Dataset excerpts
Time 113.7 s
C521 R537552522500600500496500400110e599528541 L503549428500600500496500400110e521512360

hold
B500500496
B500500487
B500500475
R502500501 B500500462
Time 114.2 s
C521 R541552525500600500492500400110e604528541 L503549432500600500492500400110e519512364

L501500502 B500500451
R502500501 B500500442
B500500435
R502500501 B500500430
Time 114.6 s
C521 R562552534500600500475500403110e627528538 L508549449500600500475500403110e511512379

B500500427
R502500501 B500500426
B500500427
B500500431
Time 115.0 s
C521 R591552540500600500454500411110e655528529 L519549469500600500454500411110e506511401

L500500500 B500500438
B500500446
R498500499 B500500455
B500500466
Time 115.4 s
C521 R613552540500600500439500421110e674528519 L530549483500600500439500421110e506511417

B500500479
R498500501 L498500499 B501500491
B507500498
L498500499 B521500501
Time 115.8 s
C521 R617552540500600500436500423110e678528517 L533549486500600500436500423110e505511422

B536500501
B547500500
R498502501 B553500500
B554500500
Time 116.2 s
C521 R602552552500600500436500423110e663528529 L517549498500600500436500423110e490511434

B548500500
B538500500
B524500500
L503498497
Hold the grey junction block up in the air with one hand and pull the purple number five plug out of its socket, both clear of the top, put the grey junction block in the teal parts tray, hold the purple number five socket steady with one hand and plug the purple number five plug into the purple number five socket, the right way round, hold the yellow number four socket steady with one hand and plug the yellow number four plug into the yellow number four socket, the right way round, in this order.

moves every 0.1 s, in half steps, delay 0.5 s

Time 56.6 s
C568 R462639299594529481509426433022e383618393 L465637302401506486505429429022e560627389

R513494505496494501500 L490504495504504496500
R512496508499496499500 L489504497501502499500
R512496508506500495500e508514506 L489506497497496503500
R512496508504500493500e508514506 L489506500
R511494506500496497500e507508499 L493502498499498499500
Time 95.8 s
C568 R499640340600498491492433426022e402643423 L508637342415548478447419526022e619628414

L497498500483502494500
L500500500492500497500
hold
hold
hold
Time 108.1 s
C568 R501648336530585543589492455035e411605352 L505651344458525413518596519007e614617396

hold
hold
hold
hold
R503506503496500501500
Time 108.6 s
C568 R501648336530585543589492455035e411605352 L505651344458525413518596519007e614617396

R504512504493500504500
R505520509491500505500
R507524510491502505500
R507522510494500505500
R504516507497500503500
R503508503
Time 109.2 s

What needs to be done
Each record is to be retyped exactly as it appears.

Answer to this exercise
Time 113.7 s
C521 R537552522500600500496500400110e599528541 L503549428500600500496500400110e521512360

hold
B500500496
B500500487
B500500475
R502500501 B500500462
Time 114.2 s
C521 R541552525500600500492500400110e604528541 L503549432500600500492500400110e519512364

L501500502 B500500451
R502500501 B500500442
B500500435
R502500501 B500500430
Time 114.6 s
C521 R562552534500600500475500403110e627528538 L508549449500600500475500403110e511512379

B500500427
R502500501 B500500426
B500500427
B500500431
Time 115.0 s
C521 R591552540500600500454500411110e655528529 L519549469500600500454500411110e506511401

L500500500 B500500438
B500500446
R498500499 B500500455
B500500466
Time 115.4 s
C521 R613552540500600500439500421110e674528519 L530549483500600500439500421110e506511417

B500500479
R498500501 L498500499 B501500491
B507500498
L498500499 B521500501
Time 115.8 s
C521 R617552540500600500436500423110e678528517 L533549486500600500436500423110e505511422

B536500501
B547500500
R498502501 B553500500
B554500500
Time 116.2 s
C521 R602552552500600500436500423110e663528529 L517549498500600500436500423110e490511434

B548500500
B538500500
B524500500
L503498497
Hold the grey junction block up in the air with one hand and pull the purple number five plug out of its socket, both clear of the top, put the grey junction block in the teal parts tray, hold the purple number five socket steady with one hand and plug the purple number five plug into the purple number five socket, the right way round, hold the yellow number four socket steady with one hand and plug the yellow number four plug into the yellow number four socket, the right way round, in this order.

moves every 0.1 s, in half steps, delay 0.5 s

Time 56.6 s
C568 R462639299594529481509426433022e383618393 L465637302401506486505429429022e560627389

R513494505496494501500 L490504495504504496500
R512496508499496499500 L489504497501502499500
R512496508506500495500e508514506 L489506497497496503500
R512496508504500493500e508514506 L489506500
R511494506500496497500e507508499 L493502498499498499500
Time 95.8 s
C568 R499640340600498491492433426022e402643423 L508637342415548478447419526022e619628414

L497498500483502494500
L500500500492500497500
hold
hold
hold
Time 108.1 s
C568 R501648336530585543589492455035e411605352 L505651344458525413518596519007e614617396

hold
hold
hold
hold
R503506503496500501500
Time 108.6 s
C568 R501648336530585543589492455035e411605352 L505651344458525413518596519007e614617396

R504512504493500504500
R505520509491500505500
R507524510491502505500
R507522510494500505500
R504516507497500503500
R503508503
Time 109.2 s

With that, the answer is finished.